更新时间:2024-11-06 17:12

《十八岁出门远行》是余华的成名作,最初发表在1987年第1期的《北京文学》上。小说选取的故事是一个十八岁的男孩初次出门远行所经历的生活片段,写了成长中的挫折与收获。它表达了人生是复杂而曲折的,在一个人成长的过程中,一定会遭遇到种种的艰难和挫折的道理。

内容梗概

十八岁的“我”开始了旅程,十八岁的青春开始被放逐在一个巨大的社会环境里,等待着“我的青春”的将会是什么?“我”面对一切都如此的放松,因为“我”总是把眼前的新鲜想像成一些“我”有限的记忆中已经熟悉的过往,甚至于“我”的小聪明让一支烟换取了免费搭车的喜悦,“我”有点沾沾自喜,出门是一件快乐的事情。可后来变了,汽车抛锚了,一些人抢走了车上的苹果,他们甚至打伤了阻拦的“我”,而苹果的真正主人——司机却在一旁漠不关心。最后,最后司机拿走我的行李,骄傲地离去,“我”成了唯一的受害者,孤零零站在抛锚的车前。

创作背景

个人背景

卡夫卡对余华创作上的影响是毋庸置疑的,余华曾在多个场合提到卡夫卡对自己的影响。“在我即将沦为文学迷信的殉葬品时,卡夫卡在川端康成的屠刀下拯救了我,我把这理解成命运的一次恩赐。”“我要感谢卡夫卡,是卡夫卡解放了我的思想。”余华在谈论卡夫卡对他的“解放”时无一例外的提到了一部作品,就是《乡村医生》,他发现原来文章还可以这样写:“他想让那匹马存在,马就存在;他想让马消失,马就没有了。他根本不作任何铺垫。我突然发现写小说可以这么自由。”接着他创作了《十八岁出门远行》,这部作品可以说是余华的成名之作,也是他受卡夫卡影响最早期的作品。

创作过程

1986年《北京文学》举办了一个青年作者改稿班,希望借此发现新人、新作,余华本不在这批青年作者中,被临时邀请来参加。接到邀请的余华手头尚没有可以带到北京的合适小说,恰巧余华在晚报上看到抢苹果事件的新闻,于是他以此新闻为蓝本,很快的写了一篇短篇小说《十八岁出门远行》。

作品人物

主人公“我”

“我”是天真单纯的。
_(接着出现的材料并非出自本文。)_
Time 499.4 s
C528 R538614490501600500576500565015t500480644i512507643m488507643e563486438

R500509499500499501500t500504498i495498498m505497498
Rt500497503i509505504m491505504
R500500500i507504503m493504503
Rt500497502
“我”对世界充满了热爱,“所有的山所有的云,都让我联想起了熟悉的人。我就朝着它们呼唤他们的绰号”;“我”叛逆轻狂,做事没有分寸,想拿石头砸汽车,甚至想躺到路中央去拦车;“我”天真无邪,学着像成人一样给司机递烟,认为他接受了烟就代表接受了“我”。这些地方都显示了“我”只是一个在年龄上刚迈入成年而在心理上却还是一个充满童真的少年。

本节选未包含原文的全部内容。